You’ll find that policy analysts have many priorities they need to balance. Analysts try to work in a way that captures all possible use cases so nothing falls through the cracks.
Don’t be surprised when you bring your research findings to a policy analyst and they don’t jump at making changes. Design research may shed light on a problem within your scope, but addressing that problem may create problems for other actors. Policy analysts need to think about balancing conflicting priorities in ways that designers don’t deal with.
Taking a systems view to your problem can feel challenging as a designer (especially working at a product level), but it will help you understand the complex environment policy analysts are immersed in and better appreciate their perspectives.
By zooming out and understanding this larger landscape, you may even find new opportunities that your design can leverage. And by bringing this understanding to the table, you’ll show the policy team that you understand the constraints and considerations they face.
3. Question the intent, not the policy
A sure-fire way to create conflict with a policy team is to call out ‘bad policy’. You may discover a policy that seems ineffective, inefficient, or outdated. If you immediately try to change this policy, analysts will get resistant and defensive.
Every policy statement has a particular reason for its existence. If you discover something weird in policy, start with questioning and understanding the intent.
Ask questions like:
- Why does this policy exist?
- How does it align with the problems and outcomes described earlier?
- What are you hoping to achieve?
- Is it attempting to mitigate a known problem?
- Is it a perceived problem?
- Does this problem still exist?
If a policy team can’t answer these questions, this is a great chance to introduce the role user research can have in a policy making process.

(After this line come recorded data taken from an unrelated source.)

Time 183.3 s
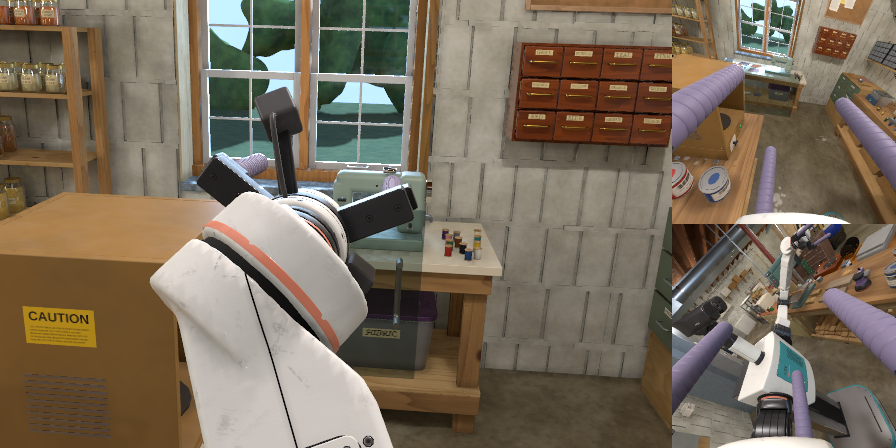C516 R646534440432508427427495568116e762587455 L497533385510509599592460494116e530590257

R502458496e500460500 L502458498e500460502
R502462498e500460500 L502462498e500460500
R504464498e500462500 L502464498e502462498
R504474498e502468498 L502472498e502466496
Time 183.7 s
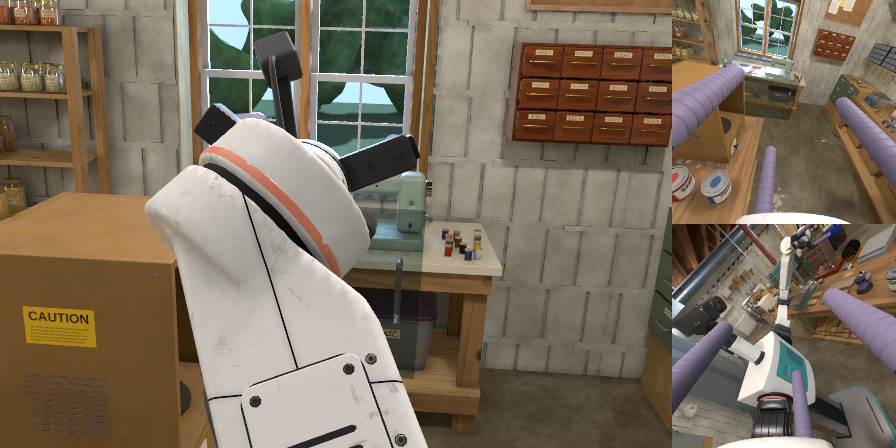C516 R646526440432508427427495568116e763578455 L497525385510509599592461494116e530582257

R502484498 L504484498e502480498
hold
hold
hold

By understanding the intention behind a policy you can work with an analyst from a common starting place. Linking intent with your shared outcomes means you are no longer focused on the policy analyst’s work.
4. Align your work to strategic initiatives
This tip is all about understanding what policy analysts value, and how you can use strategic priorities and initiatives of the government (or department) to your advantage.
I’ll use ‘Red Tape Reduction’ as an illustrative example.
Red tape is anything that citizens and businesses are required to do when interacting with the government and usually doesn’t provide value. Red tape increases time, costs, and frustration when interacting with the government.
You need to provide proof of payment even though we have that payment record? Red tape.
Collect a bunch of information that no one uses? Red tape.
Wait 90 days to receive a benefit? Red tape.
Governments love cutting ‘red tape’. You’ll find red tape reduction initiatives in nearly every province, territory, and federal government.
For some governments, this cutting is a central priority and all departments are mandated to demonstrate how red tape is being reduced by an actual number count. Therefore, policy analysts and their executives really care about it.
This can become a strategic lever in your work.
For example, you may have conducted research with users and found a frustrating step in the process. You’ve figured out a way to omit that step, but it requires a change in policy.
Convincing a policy team to change this policy because it will improve the user’s experience is not always a convincing argument. Framing the change around reducing their red tape reduction count will land much better.
Different governments and departments will have various strategic initiatives. Find these and use them to your advantage.
Conclusion
For designers to be successful in the public service, they need to understand how their work fits within a larger context outside of the delivery team. Until policy becomes an embedded member in digital government delivery, the designer will continue to be a key bridge between these worlds. Knowing how to effectively work with these teams will increase the success of your service design.